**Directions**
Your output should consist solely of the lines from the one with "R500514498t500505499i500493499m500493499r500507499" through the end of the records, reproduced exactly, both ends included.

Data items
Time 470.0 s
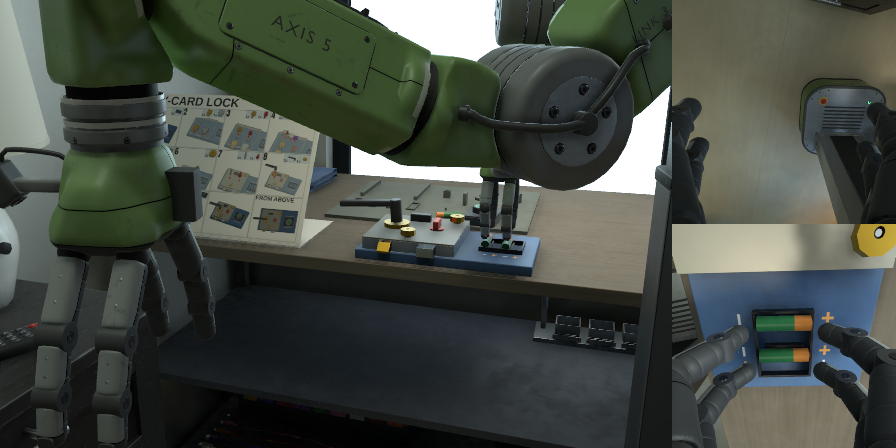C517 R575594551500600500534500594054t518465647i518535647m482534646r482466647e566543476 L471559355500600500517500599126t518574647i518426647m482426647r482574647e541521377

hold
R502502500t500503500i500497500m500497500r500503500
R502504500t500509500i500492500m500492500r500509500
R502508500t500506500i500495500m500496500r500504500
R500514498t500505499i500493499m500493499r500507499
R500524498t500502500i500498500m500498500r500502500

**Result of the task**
R500514498t500505499i500493499m500493499r500507499
R500524498t500502500i500498500m500498500r500502500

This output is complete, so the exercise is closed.